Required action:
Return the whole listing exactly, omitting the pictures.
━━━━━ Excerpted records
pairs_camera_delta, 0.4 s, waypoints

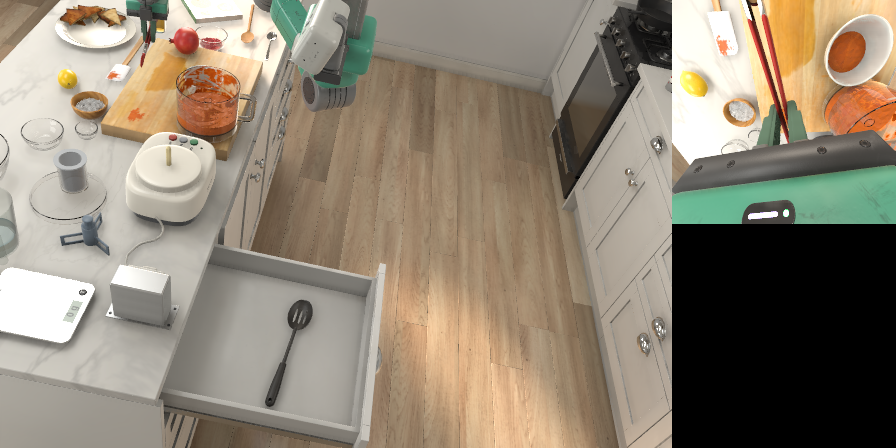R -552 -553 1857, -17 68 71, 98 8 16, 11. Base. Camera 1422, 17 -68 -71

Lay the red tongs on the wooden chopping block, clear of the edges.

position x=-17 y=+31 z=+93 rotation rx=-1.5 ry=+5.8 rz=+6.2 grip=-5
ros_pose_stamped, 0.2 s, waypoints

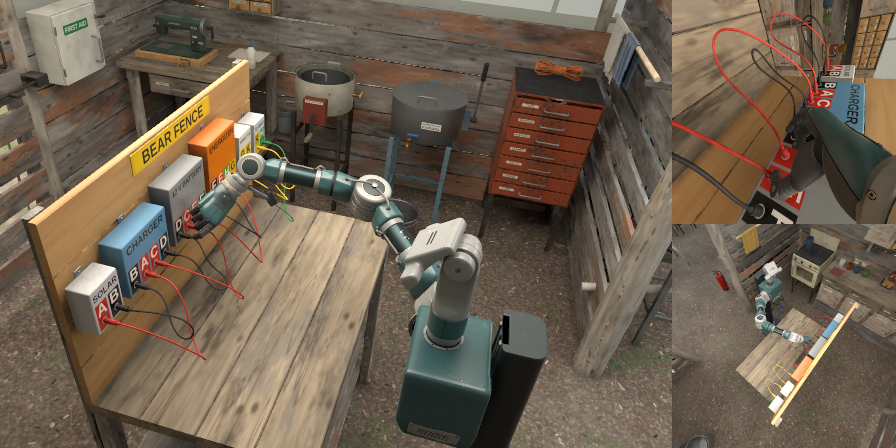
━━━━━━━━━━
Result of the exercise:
pairs_camera_delta, 0.4 s, waypoints

R -552 -553 1857, -17 68 71, 98 8 16, 11. Base. Camera 1422, 17 -68 -71

Lay the red tongs on the wooden chopping block, clear of the edges.

position x=-17 y=+31 z=+93 rotation rx=-1.5 ry=+5.8 rz=+6.2 grip=-5
ros_pose_stamped, 0.2 s, waypoints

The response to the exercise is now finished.